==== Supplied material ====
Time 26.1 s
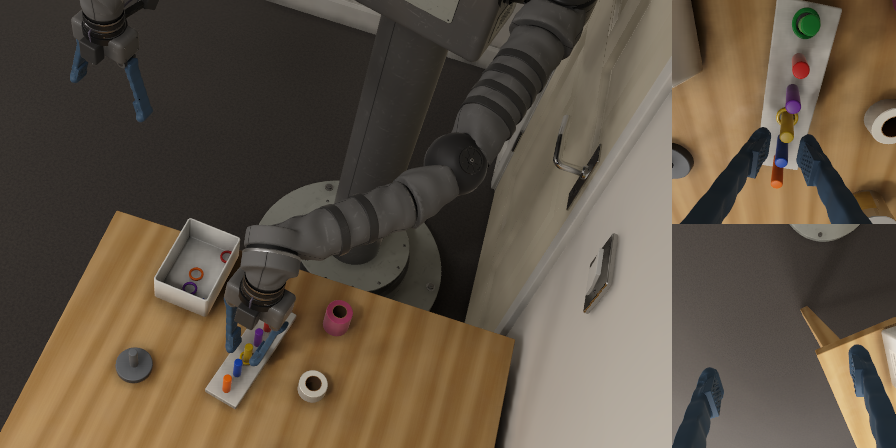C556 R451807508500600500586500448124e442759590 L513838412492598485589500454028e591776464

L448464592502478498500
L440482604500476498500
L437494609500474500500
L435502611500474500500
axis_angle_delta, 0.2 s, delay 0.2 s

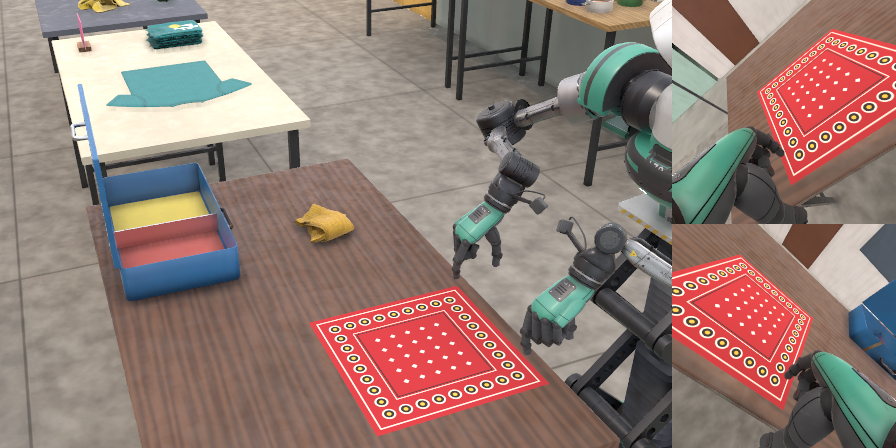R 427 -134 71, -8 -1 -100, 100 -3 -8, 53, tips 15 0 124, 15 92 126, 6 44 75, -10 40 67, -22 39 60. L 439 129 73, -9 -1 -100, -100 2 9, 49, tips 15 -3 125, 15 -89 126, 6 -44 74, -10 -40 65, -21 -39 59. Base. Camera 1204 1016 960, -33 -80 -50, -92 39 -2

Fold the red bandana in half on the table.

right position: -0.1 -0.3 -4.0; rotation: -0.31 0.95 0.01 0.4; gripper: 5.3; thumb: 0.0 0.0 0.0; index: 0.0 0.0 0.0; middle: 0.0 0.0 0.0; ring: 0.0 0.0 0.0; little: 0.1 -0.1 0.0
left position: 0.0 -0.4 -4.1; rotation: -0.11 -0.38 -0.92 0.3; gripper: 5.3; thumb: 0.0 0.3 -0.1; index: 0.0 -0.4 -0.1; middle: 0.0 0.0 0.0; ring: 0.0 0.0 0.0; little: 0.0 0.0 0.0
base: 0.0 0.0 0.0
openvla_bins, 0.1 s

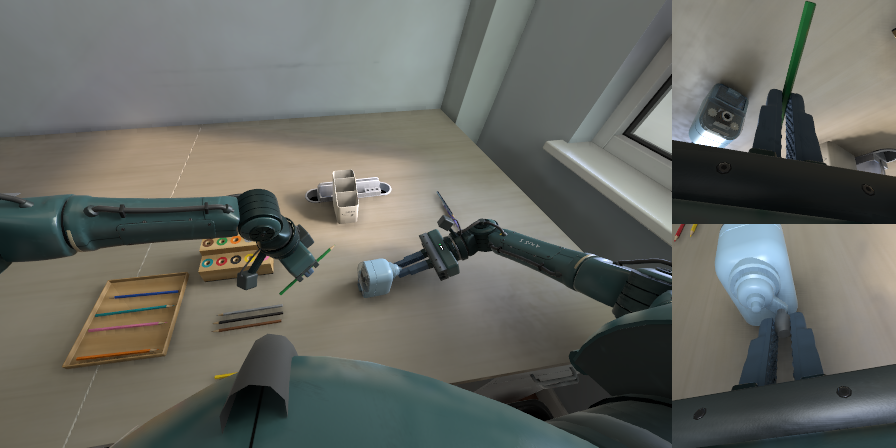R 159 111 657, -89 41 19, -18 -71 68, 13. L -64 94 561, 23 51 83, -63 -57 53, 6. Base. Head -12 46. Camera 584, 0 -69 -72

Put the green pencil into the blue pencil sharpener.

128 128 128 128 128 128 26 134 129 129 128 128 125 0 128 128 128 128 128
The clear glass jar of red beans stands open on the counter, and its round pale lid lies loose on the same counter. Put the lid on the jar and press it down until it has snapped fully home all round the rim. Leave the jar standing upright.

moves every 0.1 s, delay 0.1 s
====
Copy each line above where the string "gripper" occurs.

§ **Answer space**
right position: -0.1 -0.3 -4.0; rotation: -0.31 0.95 0.01 0.4; gripper: 5.3; thumb: 0.0 0.0 0.0; index: 0.0 0.0 0.0; middle: 0.0 0.0 0.0; ring: 0.0 0.0 0.0; little: 0.1 -0.1 0.0
left position: 0.0 -0.4 -4.1; rotation: -0.11 -0.38 -0.92 0.3; gripper: 5.3; thumb: 0.0 0.3 -0.1; index: 0.0 -0.4 -0.1; middle: 0.0 0.0 0.0; ring: 0.0 0.0 0.0; little: 0.0 0.0 0.0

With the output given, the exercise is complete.